- DVD cover
- Directed by: Warren Speed; Steve O'Brien;
- Written by: Warren Speed; Seymour Mace; Steve O'Brien;
- Produced by: Steve O'Brien
- Starring: Victoria Hopkins; Christian Steel; Warren Speed; Seymour Mace; Bill Fellows; Pete Bonner; Kate Soulsby; Victoria Broom; Joe Nicholson; Gillian Settle; Kathy Paul;
- Cinematography: Steve O'Brien
- Edited by: Richard Johnstone
- Music by: Dan Bewick
- Production companies: Growling Clown Entertainment; 24:25 Films;
- Distributed by: Revolver Entertainment
- Release dates: 31 August 2009 (FrightFest); 21 June 2010 (United Kingdom);
- Running time: 85 minutes
- Country: United Kingdom
- Language: English
- Budget: £70,000

= Zombie Women of Satan =

Zombie Women of Satan is a 2009 British comedy horror film directed by Steve O'Brien and Warren Speed. It was written by Warren Speed with contributions from Seymour Mace and O'Brien. Speed, Victoria Hopkins, and Christian Steel star as a group of circus freaks who must combat zombies and cultists while trying to rescue a captive.

== Plot ==
Johnny Hellfire, Pervo the Clown, Zeus, and Damage the strongman are a circus freak troupe on a promotional tour along with a goth group fronted by Skye Brannigan, whose sister Rachel has gone missing. Along the way, they appear on a show hosted by Tycho Zander, who also leads a sex cult consisting of kidnapped scantily clad girls who are kept hypnotized and drugged. As a result the girls are also very willing subjects in experiments conducted by Tycho's father Henry, an evil scientist who loves keeping the lingerie clad girls strapped down to an operating table in his lab. He accidentally transforms the women in Tycho's cult into zombies, and they attack. The circus freaks must stop the zombies, confront Tycho and the lunatic scientist Henry and rescue Rachel before she becomes the next victim on Henry's operating table.

== Production ==
Zombie Women of Satan was shot in Newcastle and Gateshead in 2009 for £70,000.

== Release ==
The premiere was at the 2009 London FrightFest Film Festival. Supermarkets in the United Kingdom refused to stock the DVD due to its lurid title. Revolver Entertainment released it on DVD in the UK on 21 June 2010. Screen Media Films released it on DVD in the United States on 29 March 2011.

== Reception ==
Ian Berriman of SFX rated it 1/5 stars and compared it negatively to amateur porn. Berriman concluded that it is "dull and ugly", suited only as propaganda against decadent Western culture. Jeremy Blitz of DVD Talk rated it 2/5 stars and wrote, "Zombie Women of Satan provides sporadic fun, lots of blood and gore, and even more bare female flesh.
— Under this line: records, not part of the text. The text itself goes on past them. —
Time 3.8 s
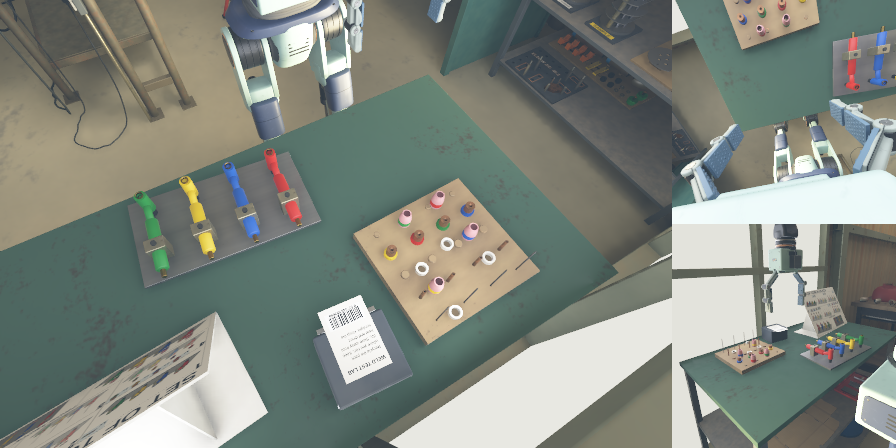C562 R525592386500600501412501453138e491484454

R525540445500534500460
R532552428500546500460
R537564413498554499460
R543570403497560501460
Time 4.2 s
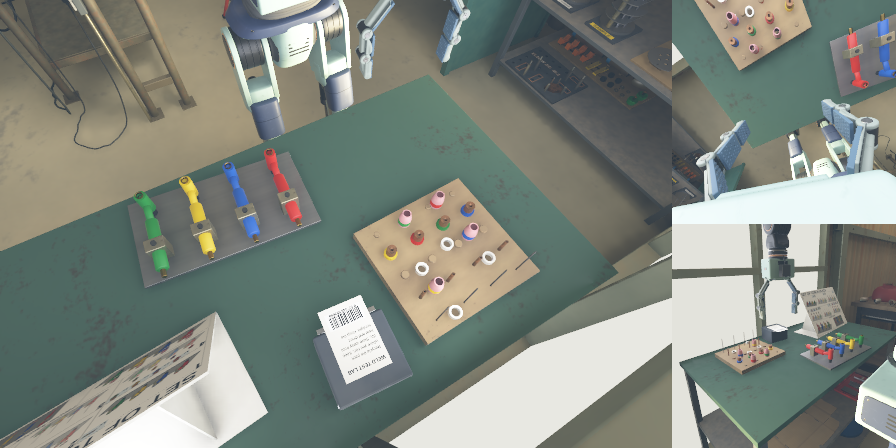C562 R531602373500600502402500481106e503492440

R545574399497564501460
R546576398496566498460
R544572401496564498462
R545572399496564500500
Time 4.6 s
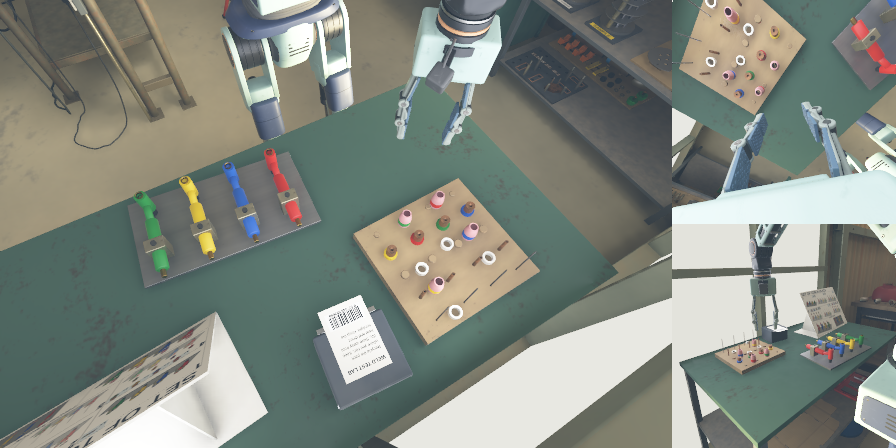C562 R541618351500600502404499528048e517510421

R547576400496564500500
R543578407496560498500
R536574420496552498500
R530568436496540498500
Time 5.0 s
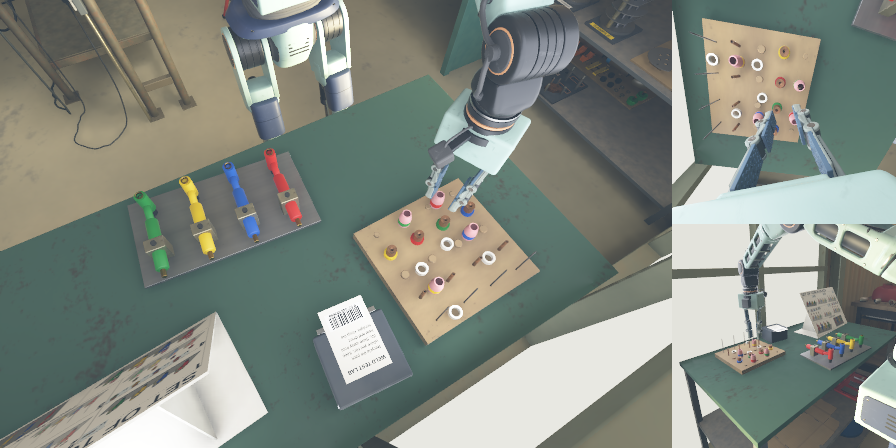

But that's about it. The jokes fall flat as often as they work, the story is pretty incomprehensible and there are few really likeable characters." Marc Patterson of Brutal As Hell called it "a lowbrow, craptastic good time, exploding with cheap gore gags and bountiful nudity." Peter Dendle wrote, "The movie is adolescent in tone and content, and the zombies are played mostly for visual objectification and batting practice."

== Sequel ==
Warren Speed and Chris Greenwood shot a sequel, Zombie Women of Satan 2, in 2013. It stars Speed, Pete Bennett and Michael Fielding amongst others, and was finally released worldwide in 2018. In America it was renamed "Female Zombie Riot".